Venient Fx Renal Function Basic
Test Description
Venient Fx Renal Function Basic is a disruptive and non-invasive test that provides primary information about the renal function of the patient.
It is based on a routine blood and urine analysis and powered by both public and machine learning (ML) proprietary algorithms, and it delivers high accurate primary diagnostic information including likelihood of having a kidney dysfunction. As a primary election test, the results of the parameters included on it are helpful in order to orientate through different diagnostic, prognostic and therapeutic options.
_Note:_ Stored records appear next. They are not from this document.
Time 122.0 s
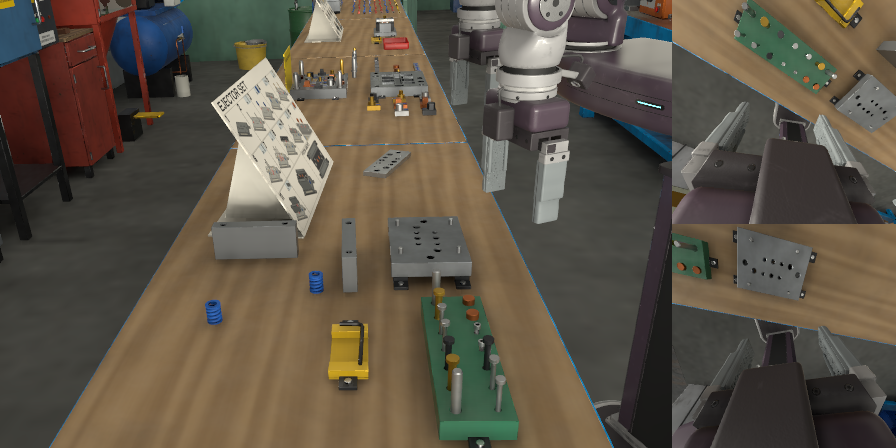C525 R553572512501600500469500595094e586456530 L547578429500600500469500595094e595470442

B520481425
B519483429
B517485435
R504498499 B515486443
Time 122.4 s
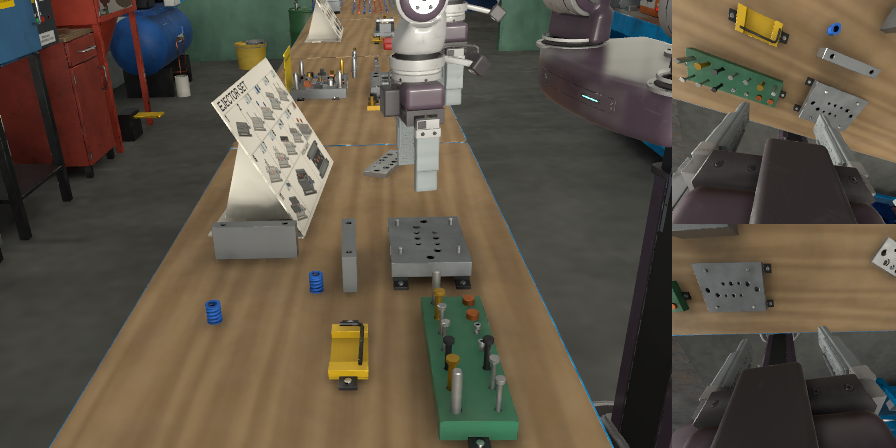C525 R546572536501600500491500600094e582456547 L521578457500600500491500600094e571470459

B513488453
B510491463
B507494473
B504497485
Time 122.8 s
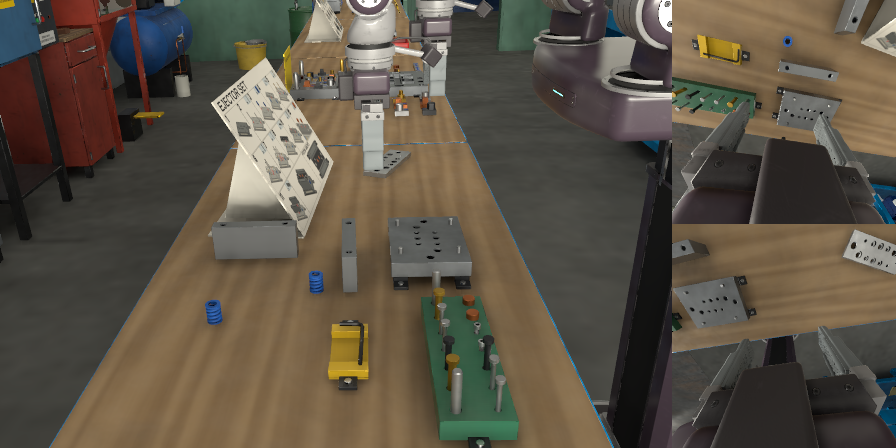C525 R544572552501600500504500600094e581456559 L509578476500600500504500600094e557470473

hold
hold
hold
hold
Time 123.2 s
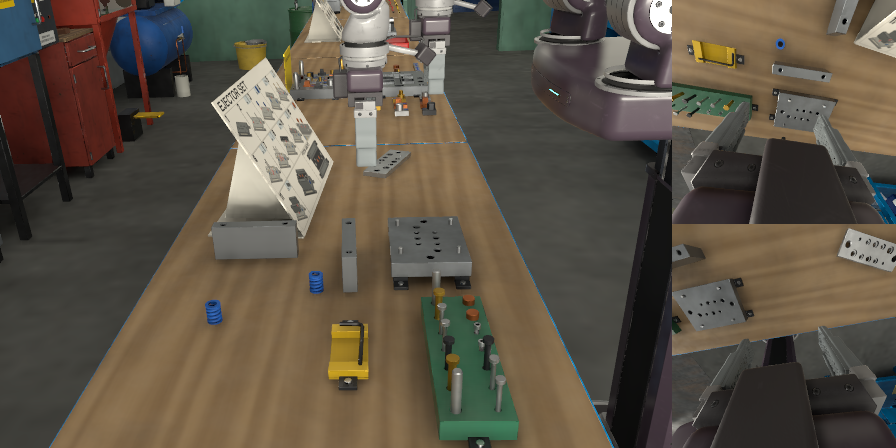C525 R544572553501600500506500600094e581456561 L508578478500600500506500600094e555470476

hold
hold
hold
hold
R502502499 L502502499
Although normally the results are preliminary in decision making, in some cases, they can be definitive.
It is based on the glomerular filtration rate (GFR) with the CKD-EPI (Chronic Kidney Disease Epidemiology Collaboration) creatinine equation and the urine albumin-to-creatinine ratio (urine ACR).
In case of a positive result, the diagnostic report can suggest performing a certain secondary election test, in order to deepen the diagnostic information, confirm therapies, establish prognostics or perform the follow-up of the disease.
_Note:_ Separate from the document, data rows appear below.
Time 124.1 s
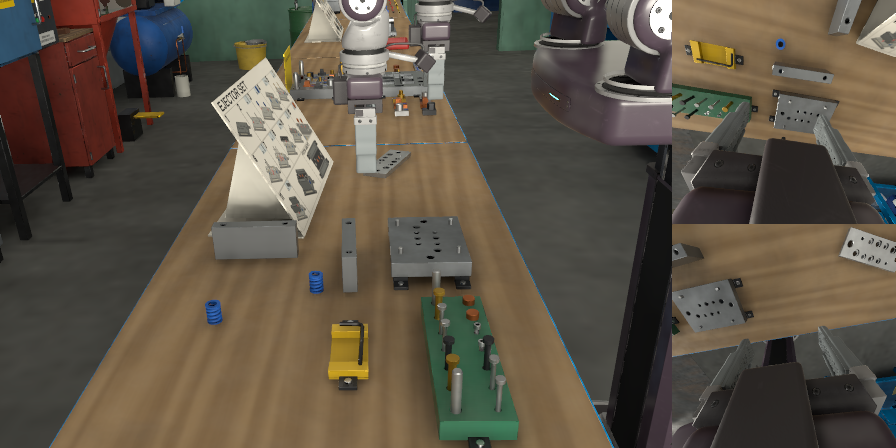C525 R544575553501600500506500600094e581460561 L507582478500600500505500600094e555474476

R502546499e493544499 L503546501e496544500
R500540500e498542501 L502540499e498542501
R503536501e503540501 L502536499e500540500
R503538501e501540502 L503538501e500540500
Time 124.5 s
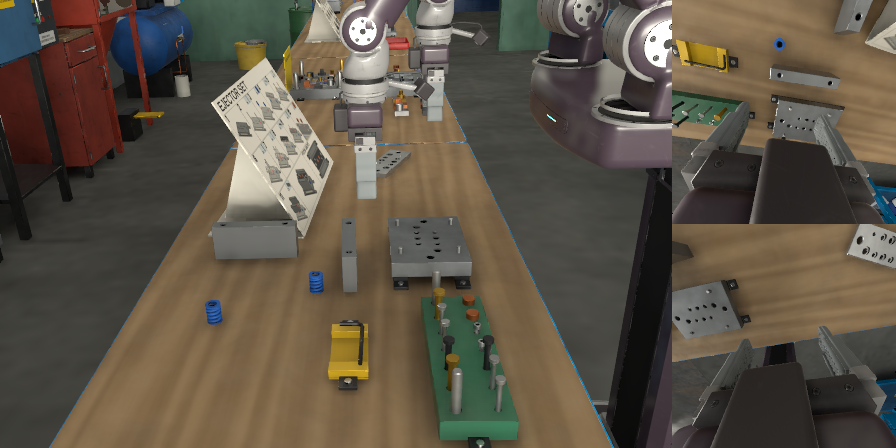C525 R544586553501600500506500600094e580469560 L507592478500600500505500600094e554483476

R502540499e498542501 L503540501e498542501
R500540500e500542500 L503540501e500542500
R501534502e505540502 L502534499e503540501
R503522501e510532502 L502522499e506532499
If a renal disfunction is suggested, others tests will be recommended according to convenience.
Screening Recommendations
The United States Preventative Services Task Force (USPSTF) does not include any recommendations for screening for kidney disease.
However, Kience Inc. recommends the Venient Fx Renal Function Basic test to treat patients with the following symptoms, signs, or suspected disease: acute kidney injury; chronic kidney disease; drug-induced acute kidney injury; heart failure; high blood pressure; type 2 diabetes mellitus (DM2); volume depletion due to dehydration or bleeding; nephrolithiasis; acute pyelonephritis; polycystic kidney disease; renal artery occlusion; vasculitis; glomerulonephritis; or autoimmune diseases (e.g., SLE or scleroderma), among others.
Intended Use
The intended population for Venient Fx Renal Function Basic test are patients with clinical suspicion of: acute or drug-induced kidney injury; chronic kidney disease; renal dysfunction due to heart failure; renal dysfunction due to arterial hypertension, vasculitis or type 1 or type 2 diabetes mellitus; volume depletion due to dehydration or hemorrhage; nephrolithiasis; acute pyelonephritis; polycystic kidney disease; renal artery occlusion; glomerulonephritis or autoimmune diseases.
Sample Clinical Vignette
A 76-year-old-male with history of hypertension on treatment for the past 20 years, and Type 2 Diabetes Mellitus on insulin for the past 15 years, visits his primary care physician because of persistent bilateral swelling/edema on both limbs, loss of appetite and metallic taste. On physical exam, blood pressure was 165/56 and bradycardic (HR 48 bpm), swelling in the lower extremities goes up until the knee (feet, ankles) level and also involves abdomen.
Required Laboratory Determinations
Other Serum Analytes —Serum Creatinine—; Other Urine Analytes —Urine Albumin, Urine Creatinine—.